Whatever you play, you always play with this supply of at least seven 7 tones. With one of these three basic settings:

    Chord related playing    (auto accompaniment)
    Here the tension tones are converted into chord tones. The tones of the accompaniment are reduced to the chord tones. So you play like with any automatic accompaniment.

    Scale related playing       (improvisation)
    Chord notes as well as tension notes are played here in order to use all available tones. This is the mode for improvisation. Standard scales are assigned to the played chord types. If a standard scale does not fit, you assign the correct scale to the chord.

    Title-related playing         (title)
    This, too, is a scale-related playing used for the original accompaniments, which nimbu automatically calculates from MIDI files. Tones that are out of scale are also allowed in order to get as close as possible to the original.


The clou is that you can switch spontaneously while playing. You can switch in real time e.g. from title-related to chord-related playing in order to play every harmony freely. Further details are described in More tones, more music.

nimbu is an auto accompaniment system that shows you how music really works.


The way music works

In music, chords and their chord scales form a functional unit. While in a chord, the tones are struck simultaneously, the scale specifies the 7 tones that can be played to this chord.

We explain the relationship between chord and chord scale in an easily understandable way in our Video 5   "More tones for the auto accompaniment". This relationship is so simple and yet so fundamental. This is our basis for giving your accompaniment all available tones without knowing the key.

In nimbu you play the way music works. Your accompaniment is neither reduced to chord tones, nor does its larger tone supply result from some sort of playback in which so-called transpositions use only the root or only the root and third of the chords you play and play the rest to you. There are no so-called Session Styles, which play their own chords even in the Main sections.

All this has nothing to do with jazz, by the way. The chord scales are the basis for improvising and song writing. But that is a much higher level. Here it's all about giving your accompaniment the musically available tones. In jazz, on the other hand, the scales are used extensively, making full use of the characteristic sound of the scales, whereby at times you are relatively far away from the actual harmony. But even this is possible in nimbu.

When improvising, the scales are often derived from chords (given by a song, so-called changes) and their chord degrees in order to impovise with the additional notes of these scales or to play new melodies.
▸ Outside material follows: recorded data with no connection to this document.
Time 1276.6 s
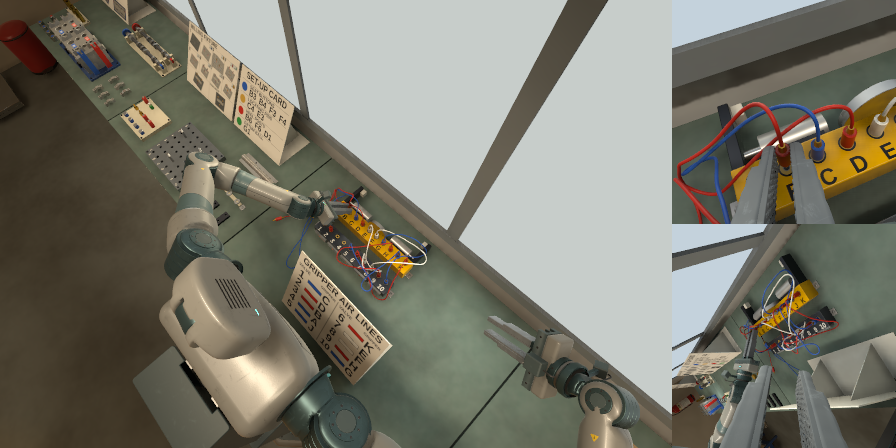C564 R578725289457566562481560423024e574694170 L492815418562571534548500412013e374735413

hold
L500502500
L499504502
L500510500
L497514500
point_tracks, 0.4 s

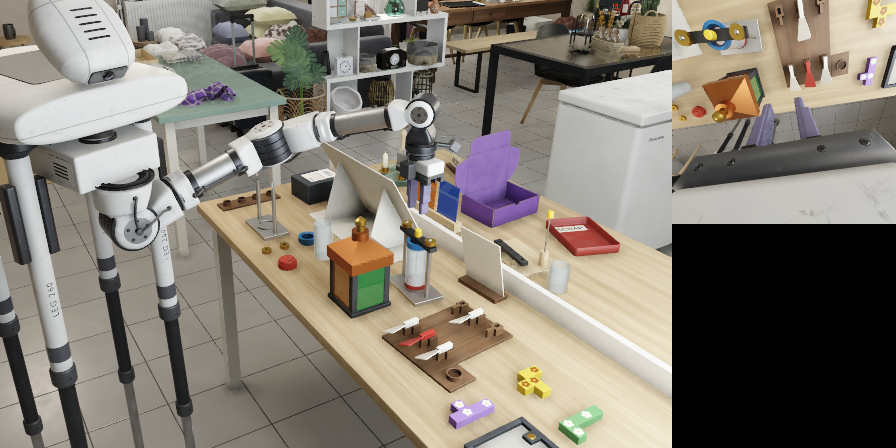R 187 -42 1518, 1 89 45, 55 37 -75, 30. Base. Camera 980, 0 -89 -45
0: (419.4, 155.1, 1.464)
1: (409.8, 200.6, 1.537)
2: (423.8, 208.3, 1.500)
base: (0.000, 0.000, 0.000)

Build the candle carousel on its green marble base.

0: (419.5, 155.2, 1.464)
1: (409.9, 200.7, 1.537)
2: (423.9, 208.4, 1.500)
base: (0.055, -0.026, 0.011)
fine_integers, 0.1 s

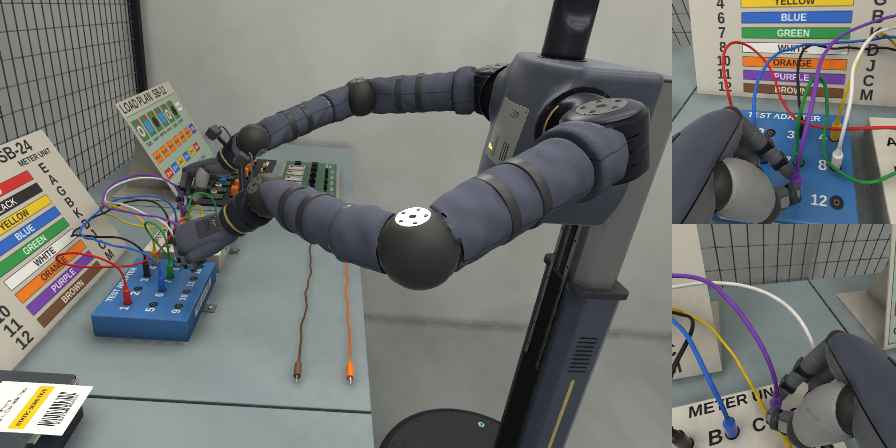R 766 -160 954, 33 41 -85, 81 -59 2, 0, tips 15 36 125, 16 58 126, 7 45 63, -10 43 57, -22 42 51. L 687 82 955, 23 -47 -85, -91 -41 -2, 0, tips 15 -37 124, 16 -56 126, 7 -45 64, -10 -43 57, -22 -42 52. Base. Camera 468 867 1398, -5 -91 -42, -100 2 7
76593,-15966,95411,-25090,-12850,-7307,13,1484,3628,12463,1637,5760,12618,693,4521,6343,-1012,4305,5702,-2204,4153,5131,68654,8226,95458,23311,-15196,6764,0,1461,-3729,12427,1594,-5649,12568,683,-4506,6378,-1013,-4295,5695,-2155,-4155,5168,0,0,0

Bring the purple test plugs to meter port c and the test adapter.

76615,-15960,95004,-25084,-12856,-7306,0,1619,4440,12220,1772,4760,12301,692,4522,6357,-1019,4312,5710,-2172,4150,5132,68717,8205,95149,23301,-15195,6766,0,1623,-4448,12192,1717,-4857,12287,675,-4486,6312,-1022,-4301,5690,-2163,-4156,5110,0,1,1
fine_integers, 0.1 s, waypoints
    Chord Progression     >>    assigend Chord Scales   >>   available Tones for Improvisation
    Harmony  Melody

In song writing, you often go from ideas for a melody progression to a key (or vice versa). From the key automatically possible functions or degrees of the chords result, which form the chord progression or cadence (with their scales).

    Ideas for tone progression   <>   Key  >>   Chord Progression
    Melody  Harmony

You can also experience this yourself. In real time! nimbu shows you your respective tone supply and supports you with a number of functions.


MIDI File

MIDI Association
The Standard MIDI File Specification (SMF) defines how music is stored digitally with its notes and a wealth of other information, without having to include the instrument sounds. This specification of the MIDI Association is an open, manufacturer-independent, globally recognized industry standard.

nimbu embraces the fact that nowadays MIDI files are offered on the internet for almost every song mostly free. Midi and the title of the song are sufficient search terms. As a source for professional MIDI files we can also recommend geerdes Media e.K. in Berlin, whose MIDI files are very close to the original and cost only a few Euros.